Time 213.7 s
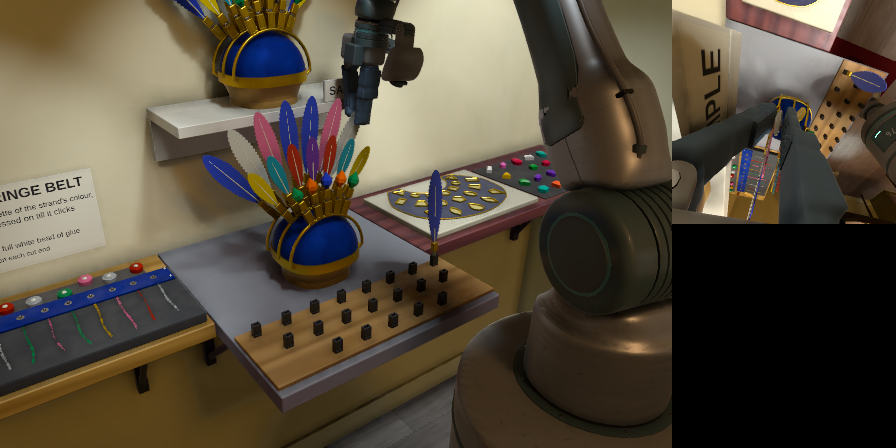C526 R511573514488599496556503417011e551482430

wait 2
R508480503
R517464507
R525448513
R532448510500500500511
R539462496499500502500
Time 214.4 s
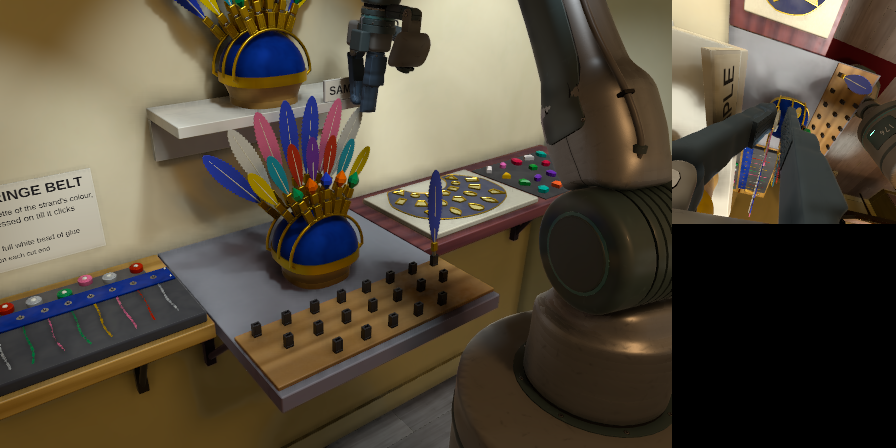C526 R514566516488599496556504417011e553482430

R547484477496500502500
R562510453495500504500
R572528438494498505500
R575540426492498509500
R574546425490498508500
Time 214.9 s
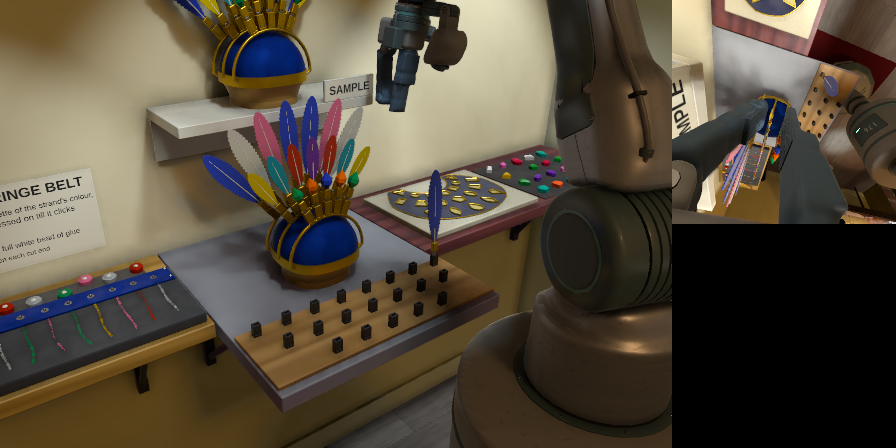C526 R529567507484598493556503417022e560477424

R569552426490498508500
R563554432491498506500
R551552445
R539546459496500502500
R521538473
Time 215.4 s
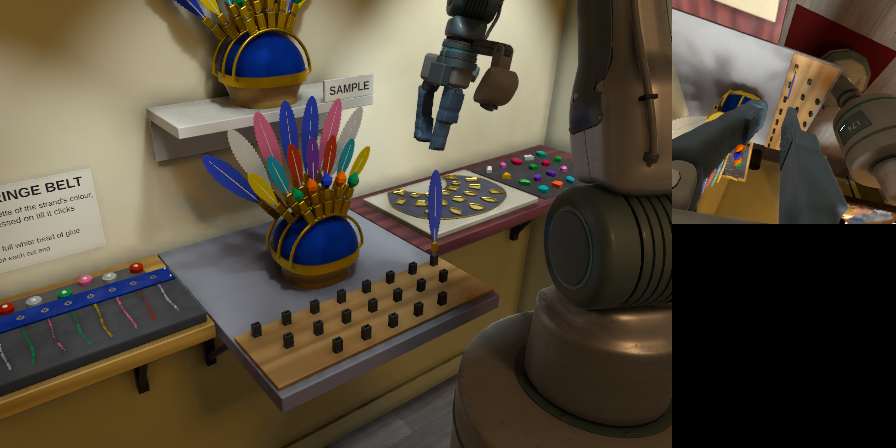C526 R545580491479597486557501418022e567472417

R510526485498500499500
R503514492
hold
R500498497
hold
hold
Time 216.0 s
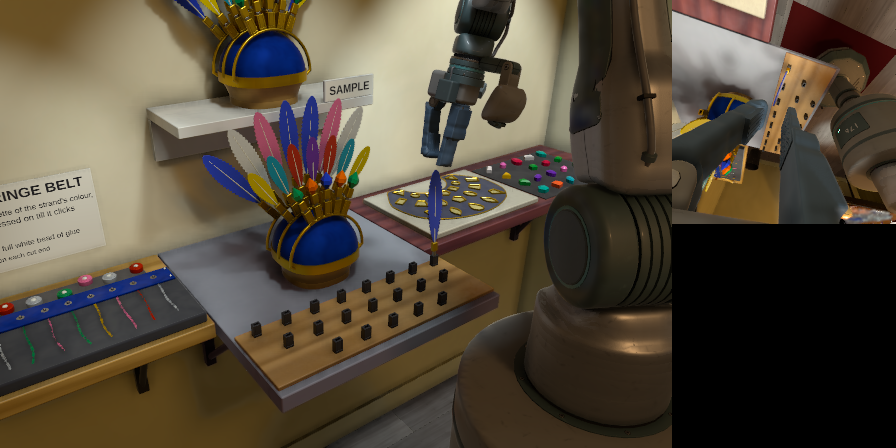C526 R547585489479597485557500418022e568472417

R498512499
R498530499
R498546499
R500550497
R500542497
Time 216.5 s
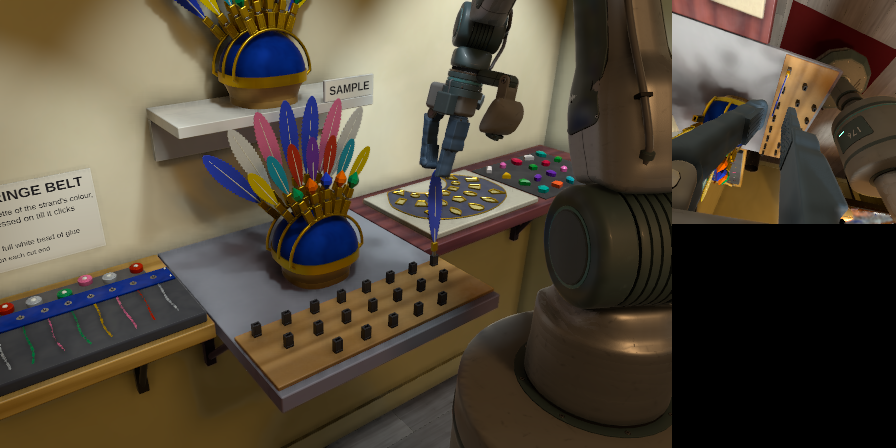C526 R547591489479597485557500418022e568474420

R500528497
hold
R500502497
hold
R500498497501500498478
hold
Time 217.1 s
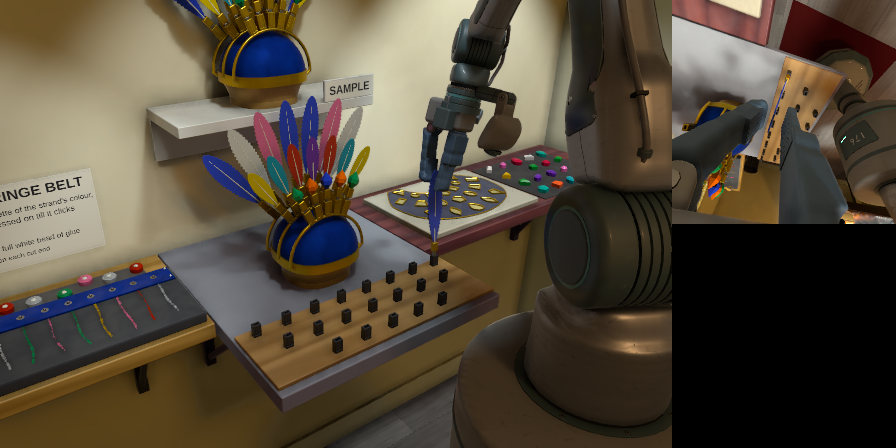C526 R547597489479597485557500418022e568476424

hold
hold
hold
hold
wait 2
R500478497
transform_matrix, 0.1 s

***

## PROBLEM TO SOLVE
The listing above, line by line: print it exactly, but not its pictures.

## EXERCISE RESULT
Time 213.7 s
C526 R511573514488599496556503417011e551482430

wait 2
R508480503
R517464507
R525448513
R532448510500500500511
R539462496499500502500
Time 214.4 s
C526 R514566516488599496556504417011e553482430

R547484477496500502500
R562510453495500504500
R572528438494498505500
R575540426492498509500
R574546425490498508500
Time 214.9 s
C526 R529567507484598493556503417022e560477424

R569552426490498508500
R563554432491498506500
R551552445
R539546459496500502500
R521538473
Time 215.4 s
C526 R545580491479597486557501418022e567472417

R510526485498500499500
R503514492
hold
R500498497
hold
hold
Time 216.0 s
C526 R547585489479597485557500418022e568472417

R498512499
R498530499
R498546499
R500550497
R500542497
Time 216.5 s
C526 R547591489479597485557500418022e568474420

R500528497
hold
R500502497
hold
R500498497501500498478
hold
Time 217.1 s
C526 R547597489479597485557500418022e568476424

hold
hold
hold
hold
wait 2
R500478497
transform_matrix, 0.1 s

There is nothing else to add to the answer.